Did you even consider that alternative?  Likely no, since
quantum algorithms still have little real life applicability.
(I think the biggest search so far has been in a list of 5
elements.)

If you didn't, then you must agree that your decision of how
to think of the problem and describe it on a computer is
constrained (not limited! - constraints can be broken) by
your training and the tools you have available to you.

Even if you did agree, can you prove there are no other
alternative solutions to your problem which are equally
graceful?  If you say yes, I'm sure a Forth fan would disagree.

> Python (I gather from what I read here) /deliberately/ interferes in my
> attempts to conform my code to the problem at hand, because the
> designers have decreed "flat is better". Python rips a tool from my
> hands without asking if, in some cases (I would say most) it might be
> the right tool (where an algorithm has a tree-like structure).

That's a false and deliberately antagonistic statement.  Python
doesn't constrain you to squat - you're free to use any other
language you want to use.  Python is another tool available to you,
and adding it to the universe of tools doesn't take any other one
away from you.

A programming language must balance between many and often
contrary factors.  The fact that you might be good at deeply
hierarchical structures does not mean that others share your
abilities or preferences (and studies have shown that people
in general are not good at deep hierarchies - look at how
flat most user directories are) nor does it mean that every
programming language must support your favored way of thinking.

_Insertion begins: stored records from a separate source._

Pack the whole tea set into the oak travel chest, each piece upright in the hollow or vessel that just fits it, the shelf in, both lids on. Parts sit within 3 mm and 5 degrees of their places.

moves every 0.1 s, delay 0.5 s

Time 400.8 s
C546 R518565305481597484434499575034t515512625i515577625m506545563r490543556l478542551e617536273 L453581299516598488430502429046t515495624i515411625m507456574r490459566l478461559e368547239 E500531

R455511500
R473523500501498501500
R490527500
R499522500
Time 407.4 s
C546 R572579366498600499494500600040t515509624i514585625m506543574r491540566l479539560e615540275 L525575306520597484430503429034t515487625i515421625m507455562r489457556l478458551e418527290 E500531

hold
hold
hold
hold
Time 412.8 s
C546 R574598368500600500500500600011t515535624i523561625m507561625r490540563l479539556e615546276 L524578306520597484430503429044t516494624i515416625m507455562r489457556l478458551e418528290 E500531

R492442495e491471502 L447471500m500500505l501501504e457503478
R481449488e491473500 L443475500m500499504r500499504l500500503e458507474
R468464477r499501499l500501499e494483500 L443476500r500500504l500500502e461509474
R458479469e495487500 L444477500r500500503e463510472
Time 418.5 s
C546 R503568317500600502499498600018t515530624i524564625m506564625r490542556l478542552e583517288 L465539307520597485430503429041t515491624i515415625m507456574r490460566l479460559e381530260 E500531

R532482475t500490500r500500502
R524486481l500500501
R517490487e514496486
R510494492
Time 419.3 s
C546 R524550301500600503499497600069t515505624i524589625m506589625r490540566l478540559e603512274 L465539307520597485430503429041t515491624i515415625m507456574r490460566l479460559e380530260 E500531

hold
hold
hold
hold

One of the balances is the expressability and power
available to a single user vs. the synergies available to
a group of people with different skills who have a consistent
worldview -- even if imposed from the outside.  Ramanujan
made up his own notation for math, which has taken a lot
of time for others decode and so helping to reduce the impact
of his work on the rest of the world.  Your viewpoint is
that there is no tradeoff, or rather that the balance point
is not much different than full single-person expressability.
Others here, including me, disagree.

In any case, your argument that mathematics equations can be
used as justification for prefering a deeply hierarchical
description has no basis in how people actually use and
express equations.  If there was then FORTRAN would have
looked a lot different.

                    Andrew Dalke
                    dalke at dalkescientific.com